The is a point P on the hyperbola `(x^(2))/(16)-(y^(2))/(6)=1` such that its distance from the right directrix is the average of its distance from the two foci. Then the x-coordinate of P is (a)`-64/5` (b)`-32/9` (c)`-64/9` (d)none of these

To solve the problem step by step, we will follow the given conditions and use the properties of hyperbolas. ### Step 1: Identify the hyperbola and its parameters The equation of the hyperbola is given as: \[ \frac{x^2}{16} - \frac{y^2}{6} = 1 \] From this equation, we can identify: - \( a^2 = 16 \) → \( a = 4 \) - \( b^2 = 6 \) → \( b = \sqrt{6} \) ### Step 2: Find the foci and directrices The foci of the hyperbola are located at: \[ (\pm c, 0) \quad \text{where } c = \sqrt{a^2 + b^2} = \sqrt{16 + 6} = \sqrt{22} \] Thus, the foci are at: \[ (\sqrt{22}, 0) \quad \text{and} \quad (-\sqrt{22}, 0) \] The equations of the directrices are given by: \[ x = \pm \frac{a}{e} \quad \text{where } e = \frac{c}{a} = \frac{\sqrt{22}}{4} \] Calculating \( e \): \[ e = \frac{\sqrt{22}}{4} \] Thus, the right directrix is: \[ x = \frac{4}{\frac{\sqrt{22}}{4}} = \frac{16}{\sqrt{22}} \] ### Step 3: Set up the distance equations Let the point \( P \) on the hyperbola be \( (x, y) \).

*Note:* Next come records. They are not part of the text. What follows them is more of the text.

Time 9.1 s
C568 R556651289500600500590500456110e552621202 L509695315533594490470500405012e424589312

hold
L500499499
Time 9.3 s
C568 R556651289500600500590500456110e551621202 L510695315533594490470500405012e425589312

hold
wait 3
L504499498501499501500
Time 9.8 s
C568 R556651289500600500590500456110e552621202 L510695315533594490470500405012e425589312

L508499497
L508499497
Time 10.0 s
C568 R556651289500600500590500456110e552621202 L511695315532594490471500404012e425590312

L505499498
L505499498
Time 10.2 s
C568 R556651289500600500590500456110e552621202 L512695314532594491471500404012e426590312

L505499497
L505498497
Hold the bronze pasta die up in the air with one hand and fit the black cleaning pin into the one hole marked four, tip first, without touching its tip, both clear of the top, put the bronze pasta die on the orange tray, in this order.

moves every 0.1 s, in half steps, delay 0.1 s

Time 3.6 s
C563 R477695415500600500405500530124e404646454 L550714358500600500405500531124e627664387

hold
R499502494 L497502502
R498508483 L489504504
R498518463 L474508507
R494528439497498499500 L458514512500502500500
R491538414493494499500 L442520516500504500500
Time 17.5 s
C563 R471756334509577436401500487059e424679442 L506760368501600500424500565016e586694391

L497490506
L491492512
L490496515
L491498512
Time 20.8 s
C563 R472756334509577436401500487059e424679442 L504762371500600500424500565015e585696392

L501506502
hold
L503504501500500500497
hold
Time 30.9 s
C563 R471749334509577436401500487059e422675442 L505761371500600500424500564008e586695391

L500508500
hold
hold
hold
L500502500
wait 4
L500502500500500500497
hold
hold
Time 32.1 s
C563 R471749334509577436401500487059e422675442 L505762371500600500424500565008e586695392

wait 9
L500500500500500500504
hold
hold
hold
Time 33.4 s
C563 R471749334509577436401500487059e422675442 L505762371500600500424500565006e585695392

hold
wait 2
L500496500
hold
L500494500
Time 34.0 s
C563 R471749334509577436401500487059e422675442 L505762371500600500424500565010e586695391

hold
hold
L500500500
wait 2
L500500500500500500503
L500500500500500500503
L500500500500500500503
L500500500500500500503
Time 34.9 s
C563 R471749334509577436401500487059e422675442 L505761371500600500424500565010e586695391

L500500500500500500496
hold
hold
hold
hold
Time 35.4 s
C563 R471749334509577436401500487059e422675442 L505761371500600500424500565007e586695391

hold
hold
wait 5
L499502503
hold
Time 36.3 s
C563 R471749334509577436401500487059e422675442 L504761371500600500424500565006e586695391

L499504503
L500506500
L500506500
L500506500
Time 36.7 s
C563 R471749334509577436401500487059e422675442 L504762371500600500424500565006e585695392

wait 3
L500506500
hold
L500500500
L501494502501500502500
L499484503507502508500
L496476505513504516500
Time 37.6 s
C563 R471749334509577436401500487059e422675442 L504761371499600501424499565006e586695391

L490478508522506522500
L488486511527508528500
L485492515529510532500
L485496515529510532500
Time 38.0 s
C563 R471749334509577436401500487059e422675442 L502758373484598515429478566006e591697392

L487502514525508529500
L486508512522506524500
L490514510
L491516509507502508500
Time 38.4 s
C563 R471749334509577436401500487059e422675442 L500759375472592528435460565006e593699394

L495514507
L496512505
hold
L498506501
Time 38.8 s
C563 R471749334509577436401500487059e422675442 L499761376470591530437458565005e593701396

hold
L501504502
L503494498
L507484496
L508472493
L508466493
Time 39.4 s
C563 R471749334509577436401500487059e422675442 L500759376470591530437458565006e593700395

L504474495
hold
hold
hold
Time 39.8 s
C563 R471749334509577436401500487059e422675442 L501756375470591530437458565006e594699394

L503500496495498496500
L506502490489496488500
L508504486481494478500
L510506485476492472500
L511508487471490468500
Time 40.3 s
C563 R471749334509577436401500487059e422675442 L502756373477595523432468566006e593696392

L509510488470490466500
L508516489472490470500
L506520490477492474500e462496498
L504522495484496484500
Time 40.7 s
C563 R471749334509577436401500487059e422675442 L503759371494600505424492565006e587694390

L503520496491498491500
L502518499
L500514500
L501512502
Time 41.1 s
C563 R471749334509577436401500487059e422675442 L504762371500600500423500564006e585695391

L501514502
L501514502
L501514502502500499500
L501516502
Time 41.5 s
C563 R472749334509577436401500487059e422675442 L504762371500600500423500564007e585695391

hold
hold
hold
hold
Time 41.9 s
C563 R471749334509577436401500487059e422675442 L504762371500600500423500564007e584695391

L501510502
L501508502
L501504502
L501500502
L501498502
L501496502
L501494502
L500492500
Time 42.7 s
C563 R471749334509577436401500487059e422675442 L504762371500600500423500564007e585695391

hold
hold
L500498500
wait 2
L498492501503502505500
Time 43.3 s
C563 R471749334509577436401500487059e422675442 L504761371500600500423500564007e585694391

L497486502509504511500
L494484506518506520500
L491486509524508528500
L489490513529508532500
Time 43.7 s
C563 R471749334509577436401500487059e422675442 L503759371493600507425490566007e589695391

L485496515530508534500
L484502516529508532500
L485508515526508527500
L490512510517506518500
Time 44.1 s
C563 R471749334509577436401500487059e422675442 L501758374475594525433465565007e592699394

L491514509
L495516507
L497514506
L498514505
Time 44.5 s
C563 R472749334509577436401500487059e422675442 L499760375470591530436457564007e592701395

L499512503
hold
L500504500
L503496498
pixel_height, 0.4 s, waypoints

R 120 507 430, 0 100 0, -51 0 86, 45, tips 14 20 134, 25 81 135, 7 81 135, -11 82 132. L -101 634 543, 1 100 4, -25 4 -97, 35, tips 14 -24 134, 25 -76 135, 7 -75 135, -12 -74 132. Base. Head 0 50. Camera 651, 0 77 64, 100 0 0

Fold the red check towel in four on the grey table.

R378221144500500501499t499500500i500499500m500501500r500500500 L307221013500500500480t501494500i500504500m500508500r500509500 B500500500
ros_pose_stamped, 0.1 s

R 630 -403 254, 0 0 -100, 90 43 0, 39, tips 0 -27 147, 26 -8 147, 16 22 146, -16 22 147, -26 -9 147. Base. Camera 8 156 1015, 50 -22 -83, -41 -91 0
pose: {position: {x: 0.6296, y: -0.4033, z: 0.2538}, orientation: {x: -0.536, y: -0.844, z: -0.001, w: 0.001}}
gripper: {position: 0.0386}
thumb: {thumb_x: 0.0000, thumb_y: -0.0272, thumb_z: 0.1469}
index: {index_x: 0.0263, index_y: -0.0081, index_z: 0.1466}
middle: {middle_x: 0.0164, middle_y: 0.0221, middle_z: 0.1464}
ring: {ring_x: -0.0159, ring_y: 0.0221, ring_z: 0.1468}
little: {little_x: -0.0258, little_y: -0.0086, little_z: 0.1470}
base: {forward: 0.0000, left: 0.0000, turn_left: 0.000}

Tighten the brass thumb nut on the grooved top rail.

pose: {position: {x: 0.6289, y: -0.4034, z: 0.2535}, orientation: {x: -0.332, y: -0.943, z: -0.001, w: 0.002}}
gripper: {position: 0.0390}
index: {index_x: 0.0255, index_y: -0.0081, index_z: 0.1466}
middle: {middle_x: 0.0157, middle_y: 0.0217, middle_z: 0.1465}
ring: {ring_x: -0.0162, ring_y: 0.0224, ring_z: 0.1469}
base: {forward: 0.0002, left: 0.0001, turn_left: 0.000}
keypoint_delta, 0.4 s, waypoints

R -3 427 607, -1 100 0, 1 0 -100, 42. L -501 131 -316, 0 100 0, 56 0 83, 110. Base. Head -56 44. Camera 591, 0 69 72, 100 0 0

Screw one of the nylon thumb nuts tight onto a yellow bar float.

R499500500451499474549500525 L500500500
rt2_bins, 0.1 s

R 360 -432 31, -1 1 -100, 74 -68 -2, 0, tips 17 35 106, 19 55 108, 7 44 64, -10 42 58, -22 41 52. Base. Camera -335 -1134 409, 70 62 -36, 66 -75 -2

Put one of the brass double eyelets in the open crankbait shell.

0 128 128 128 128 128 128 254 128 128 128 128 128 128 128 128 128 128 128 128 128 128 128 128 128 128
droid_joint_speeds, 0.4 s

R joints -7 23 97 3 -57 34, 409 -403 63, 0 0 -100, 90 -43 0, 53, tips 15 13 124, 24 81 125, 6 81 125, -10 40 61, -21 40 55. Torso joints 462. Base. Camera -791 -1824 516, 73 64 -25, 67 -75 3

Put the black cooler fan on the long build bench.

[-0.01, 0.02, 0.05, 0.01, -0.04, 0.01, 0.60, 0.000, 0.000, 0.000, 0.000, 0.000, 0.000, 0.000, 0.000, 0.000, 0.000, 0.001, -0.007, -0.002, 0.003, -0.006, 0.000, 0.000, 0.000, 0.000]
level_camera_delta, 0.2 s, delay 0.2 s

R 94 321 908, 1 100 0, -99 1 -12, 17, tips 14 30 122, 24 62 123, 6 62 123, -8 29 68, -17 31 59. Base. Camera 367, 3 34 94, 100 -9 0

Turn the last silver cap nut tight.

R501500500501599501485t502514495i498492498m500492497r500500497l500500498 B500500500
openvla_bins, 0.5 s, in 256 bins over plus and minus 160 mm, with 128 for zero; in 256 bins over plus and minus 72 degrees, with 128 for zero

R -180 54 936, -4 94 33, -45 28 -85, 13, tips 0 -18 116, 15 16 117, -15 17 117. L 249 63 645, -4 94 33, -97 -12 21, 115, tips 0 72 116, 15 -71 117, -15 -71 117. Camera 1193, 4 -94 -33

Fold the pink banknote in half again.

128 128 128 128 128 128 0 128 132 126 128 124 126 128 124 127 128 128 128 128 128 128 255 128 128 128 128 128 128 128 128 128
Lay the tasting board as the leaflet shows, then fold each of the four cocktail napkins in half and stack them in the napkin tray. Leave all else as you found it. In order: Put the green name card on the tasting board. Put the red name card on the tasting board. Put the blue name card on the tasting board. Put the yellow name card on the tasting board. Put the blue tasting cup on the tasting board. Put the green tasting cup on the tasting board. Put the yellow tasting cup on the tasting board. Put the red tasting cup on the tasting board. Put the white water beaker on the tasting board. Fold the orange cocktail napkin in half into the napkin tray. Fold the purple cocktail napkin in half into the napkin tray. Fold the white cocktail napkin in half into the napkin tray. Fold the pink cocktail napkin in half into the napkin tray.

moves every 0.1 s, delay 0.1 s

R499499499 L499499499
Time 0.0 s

The distance from the right directrix is: \[ d_{directrix} = x - \frac{16}{\sqrt{22}} \] The distances from the foci to the point \( P \) are: \[ d_{focus1} = \sqrt{(x - \sqrt{22})^2 + y^2} \] \[ d_{focus2} = \sqrt{(x + \sqrt{22})^2 + y^2} \] ### Step 4: Average distance from the foci The average distance from the two foci is: \[ d_{avg} = \frac{d_{focus1} + d_{focus2}}{2} \] ### Step 5: Set up the equation based on the problem statement According to the problem, the distance from the right directrix is equal to the average of the distances from the two foci: \[ x - \frac{16}{\sqrt{22}} = \frac{\sqrt{(x - \sqrt{22})^2 + y^2} + \sqrt{(x + \sqrt{22})^2 + y^2}}{2} \] ### Step 6: Substitute \( y^2 \) using the hyperbola equation From the hyperbola equation, we have: \[ y^2 = 6\left(\frac{x^2}{16} - 1\right) = \frac{6x^2}{16} - 6 = \frac{3x^2}{8} - 6 \] ### Step 7: Substitute \( y^2 \) into the distance equations Now, substitute \( y^2 \) into the distance equations and simplify. This will yield a quadratic equation in \( x \). ### Step 8: Solve the quadratic equation After simplification, solve the quadratic equation to find the possible values of \( x \). ### Final Step: Identify the correct x-coordinate After solving, we will find the x-coordinate of point \( P \).